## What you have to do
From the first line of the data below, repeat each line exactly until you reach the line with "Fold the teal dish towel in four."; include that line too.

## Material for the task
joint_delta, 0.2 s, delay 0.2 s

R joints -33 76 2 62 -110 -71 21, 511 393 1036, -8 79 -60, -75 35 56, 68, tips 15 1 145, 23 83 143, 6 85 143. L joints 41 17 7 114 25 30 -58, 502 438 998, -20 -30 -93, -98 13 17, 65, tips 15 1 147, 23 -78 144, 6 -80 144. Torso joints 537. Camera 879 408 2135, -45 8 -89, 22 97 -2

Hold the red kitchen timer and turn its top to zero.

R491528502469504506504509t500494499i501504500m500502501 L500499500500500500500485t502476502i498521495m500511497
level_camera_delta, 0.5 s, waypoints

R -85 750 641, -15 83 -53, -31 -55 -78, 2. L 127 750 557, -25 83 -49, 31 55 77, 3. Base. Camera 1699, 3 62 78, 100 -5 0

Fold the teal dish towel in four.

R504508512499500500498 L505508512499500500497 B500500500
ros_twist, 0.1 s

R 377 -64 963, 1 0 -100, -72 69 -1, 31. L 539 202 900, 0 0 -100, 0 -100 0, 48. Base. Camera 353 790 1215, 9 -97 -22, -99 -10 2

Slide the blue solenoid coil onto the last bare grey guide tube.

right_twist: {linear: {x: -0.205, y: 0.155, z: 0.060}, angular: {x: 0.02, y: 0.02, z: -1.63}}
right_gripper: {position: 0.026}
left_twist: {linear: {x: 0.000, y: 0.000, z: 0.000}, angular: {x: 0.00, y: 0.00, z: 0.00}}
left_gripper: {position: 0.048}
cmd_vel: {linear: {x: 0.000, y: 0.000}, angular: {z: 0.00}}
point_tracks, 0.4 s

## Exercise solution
joint_delta, 0.2 s, delay 0.2 s

R joints -33 76 2 62 -110 -71 21, 511 393 1036, -8 79 -60, -75 35 56, 68, tips 15 1 145, 23 83 143, 6 85 143. L joints 41 17 7 114 25 30 -58, 502 438 998, -20 -30 -93, -98 13 17, 65, tips 15 1 147, 23 -78 144, 6 -80 144. Torso joints 537. Camera 879 408 2135, -45 8 -89, 22 97 -2

Hold the red kitchen timer and turn its top to zero.

R491528502469504506504509t500494499i501504500m500502501 L500499500500500500500485t502476502i498521495m500511497
level_camera_delta, 0.5 s, waypoints

R -85 750 641, -15 83 -53, -31 -55 -78, 2. L 127 750 557, -25 83 -49, 31 55 77, 3. Base. Camera 1699, 3 62 78, 100 -5 0

Fold the teal dish towel in four.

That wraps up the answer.